Abstract
We consider the problem of evacuating \(k \ge 2\) mobile agents from a unit-sided equilateral triangle through an exit located at an unknown location on the perimeter of the triangle. The agents are initially located at the centroid of the triangle and they can communicate with other agents at distance at most r with \(0\le r \le 1\). An agent can move at speed at most one, and finds the exit only when it reaches the point where the exit is located. The agents can collaborate in the search for the exit. The goal of the evacuation problem is to minimize the evacuation time, defined as the worst-case time for all the agents to reach the exit. We propose and analyze several algorithms for the problem of evacuation by \(k \ge 2\) agents; our results indicate that the best strategy to be used varies depending on the values of r and k.

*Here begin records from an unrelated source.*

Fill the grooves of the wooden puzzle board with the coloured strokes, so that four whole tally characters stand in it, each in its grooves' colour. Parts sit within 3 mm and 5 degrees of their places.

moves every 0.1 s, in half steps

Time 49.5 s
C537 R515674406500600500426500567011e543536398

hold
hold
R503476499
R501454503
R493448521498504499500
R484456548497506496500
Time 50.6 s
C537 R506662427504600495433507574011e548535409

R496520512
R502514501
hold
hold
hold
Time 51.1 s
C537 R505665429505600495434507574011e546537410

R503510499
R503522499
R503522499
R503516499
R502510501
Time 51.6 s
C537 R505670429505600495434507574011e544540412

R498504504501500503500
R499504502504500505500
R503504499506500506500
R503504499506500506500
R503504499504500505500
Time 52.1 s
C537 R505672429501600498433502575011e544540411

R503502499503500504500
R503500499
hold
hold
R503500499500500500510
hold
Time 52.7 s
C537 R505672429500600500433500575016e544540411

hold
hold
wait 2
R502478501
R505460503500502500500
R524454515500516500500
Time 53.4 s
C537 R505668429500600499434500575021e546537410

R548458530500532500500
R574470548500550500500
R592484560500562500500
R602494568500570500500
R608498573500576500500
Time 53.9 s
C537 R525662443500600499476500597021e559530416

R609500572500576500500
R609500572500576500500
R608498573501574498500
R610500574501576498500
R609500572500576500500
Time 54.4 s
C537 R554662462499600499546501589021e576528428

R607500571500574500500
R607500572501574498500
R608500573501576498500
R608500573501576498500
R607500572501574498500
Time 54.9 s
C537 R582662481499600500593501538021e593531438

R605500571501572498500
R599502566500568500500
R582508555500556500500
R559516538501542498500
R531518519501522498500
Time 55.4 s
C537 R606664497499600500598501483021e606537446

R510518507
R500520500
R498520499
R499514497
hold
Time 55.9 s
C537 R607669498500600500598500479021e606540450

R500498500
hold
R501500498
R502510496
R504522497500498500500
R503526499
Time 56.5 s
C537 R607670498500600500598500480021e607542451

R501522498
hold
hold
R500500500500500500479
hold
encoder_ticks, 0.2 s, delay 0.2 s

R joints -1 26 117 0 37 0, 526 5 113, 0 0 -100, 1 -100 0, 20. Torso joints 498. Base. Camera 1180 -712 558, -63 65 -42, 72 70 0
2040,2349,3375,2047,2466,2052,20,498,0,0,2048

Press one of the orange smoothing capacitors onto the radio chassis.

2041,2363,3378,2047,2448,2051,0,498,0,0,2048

For two agents, we give four algorithms, the last of which achieves the best performance for all sub-ranges of r in the range \(0 < r \le 1\). We also show a lower bound on the evacuation time of two agents for any \(r < 0.336\). For \(k >2\) agents, we study three strategies for evacuation: in the first strategy, called X3C, agents explore all three sides of the triangle before connecting to exchange information; in the second strategy, called X1C, agents explore a single side of the triangle before connecting; in the third strategy, called CXP, the agents travel to the perimeter to locations in which they are connected, and explore it while always staying connected. For 3 or 4 agents, we show that X3C works better than X1C for small values of r, while X1C works better for larger values of r. Finally, we show that for any r, evacuation of \(k=6 +2\lceil (\frac{1}{r}-1\rceil \) agents can be done using the CXP strategy in time \(1+\sqrt{3}/3\), which is optimal in terms of time, and asymptotically optimal in terms of the number of agents.
This research was supported by NSERC, Canada.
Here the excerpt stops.